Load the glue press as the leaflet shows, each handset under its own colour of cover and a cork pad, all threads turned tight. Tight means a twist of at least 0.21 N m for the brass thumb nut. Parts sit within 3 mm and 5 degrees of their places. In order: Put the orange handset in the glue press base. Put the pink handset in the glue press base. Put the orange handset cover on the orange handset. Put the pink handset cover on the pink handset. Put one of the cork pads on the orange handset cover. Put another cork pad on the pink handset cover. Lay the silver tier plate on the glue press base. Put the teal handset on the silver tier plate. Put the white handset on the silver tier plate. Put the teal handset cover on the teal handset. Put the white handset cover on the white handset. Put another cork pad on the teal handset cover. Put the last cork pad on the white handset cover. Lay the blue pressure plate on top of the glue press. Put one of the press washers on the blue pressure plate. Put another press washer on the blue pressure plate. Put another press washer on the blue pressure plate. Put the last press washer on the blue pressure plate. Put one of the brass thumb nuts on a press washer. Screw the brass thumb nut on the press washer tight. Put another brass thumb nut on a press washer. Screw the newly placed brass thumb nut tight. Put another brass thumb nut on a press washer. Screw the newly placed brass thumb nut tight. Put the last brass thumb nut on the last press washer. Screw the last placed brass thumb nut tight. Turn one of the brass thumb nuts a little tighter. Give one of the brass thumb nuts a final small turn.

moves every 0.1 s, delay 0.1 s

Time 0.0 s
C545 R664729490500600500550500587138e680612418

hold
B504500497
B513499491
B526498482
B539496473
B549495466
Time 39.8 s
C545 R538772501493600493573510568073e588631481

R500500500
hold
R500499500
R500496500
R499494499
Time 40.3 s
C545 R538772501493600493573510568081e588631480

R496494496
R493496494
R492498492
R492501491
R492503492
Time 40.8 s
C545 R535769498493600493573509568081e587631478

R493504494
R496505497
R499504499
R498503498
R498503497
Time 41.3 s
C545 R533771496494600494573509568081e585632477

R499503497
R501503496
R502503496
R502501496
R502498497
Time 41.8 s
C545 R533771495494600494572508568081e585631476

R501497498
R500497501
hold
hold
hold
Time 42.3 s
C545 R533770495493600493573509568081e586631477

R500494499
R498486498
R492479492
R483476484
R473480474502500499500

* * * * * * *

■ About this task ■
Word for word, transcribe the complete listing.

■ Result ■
Load the glue press as the leaflet shows, each handset under its own colour of cover and a cork pad, all threads turned tight. Tight means a twist of at least 0.21 N m for the brass thumb nut. Parts sit within 3 mm and 5 degrees of their places. In order: Put the orange handset in the glue press base. Put the pink handset in the glue press base. Put the orange handset cover on the orange handset. Put the pink handset cover on the pink handset. Put one of the cork pads on the orange handset cover. Put another cork pad on the pink handset cover. Lay the silver tier plate on the glue press base. Put the teal handset on the silver tier plate. Put the white handset on the silver tier plate. Put the teal handset cover on the teal handset. Put the white handset cover on the white handset. Put another cork pad on the teal handset cover. Put the last cork pad on the white handset cover. Lay the blue pressure plate on top of the glue press. Put one of the press washers on the blue pressure plate. Put another press washer on the blue pressure plate. Put another press washer on the blue pressure plate. Put the last press washer on the blue pressure plate. Put one of the brass thumb nuts on a press washer. Screw the brass thumb nut on the press washer tight. Put another brass thumb nut on a press washer. Screw the newly placed brass thumb nut tight. Put another brass thumb nut on a press washer. Screw the newly placed brass thumb nut tight. Put the last brass thumb nut on the last press washer. Screw the last placed brass thumb nut tight. Turn one of the brass thumb nuts a little tighter. Give one of the brass thumb nuts a final small turn.

moves every 0.1 s, delay 0.1 s

Time 0.0 s
C545 R664729490500600500550500587138e680612418

hold
B504500497
B513499491
B526498482
B539496473
B549495466
Time 39.8 s
C545 R538772501493600493573510568073e588631481

R500500500
hold
R500499500
R500496500
R499494499
Time 40.3 s
C545 R538772501493600493573510568081e588631480

R496494496
R493496494
R492498492
R492501491
R492503492
Time 40.8 s
C545 R535769498493600493573509568081e587631478

R493504494
R496505497
R499504499
R498503498
R498503497
Time 41.3 s
C545 R533771496494600494573509568081e585632477

R499503497
R501503496
R502503496
R502501496
R502498497
Time 41.8 s
C545 R533771495494600494572508568081e585631476

R501497498
R500497501
hold
hold
hold
Time 42.3 s
C545 R533770495493600493573509568081e586631477

R500494499
R498486498
R492479492
R483476484
R473480474502500499500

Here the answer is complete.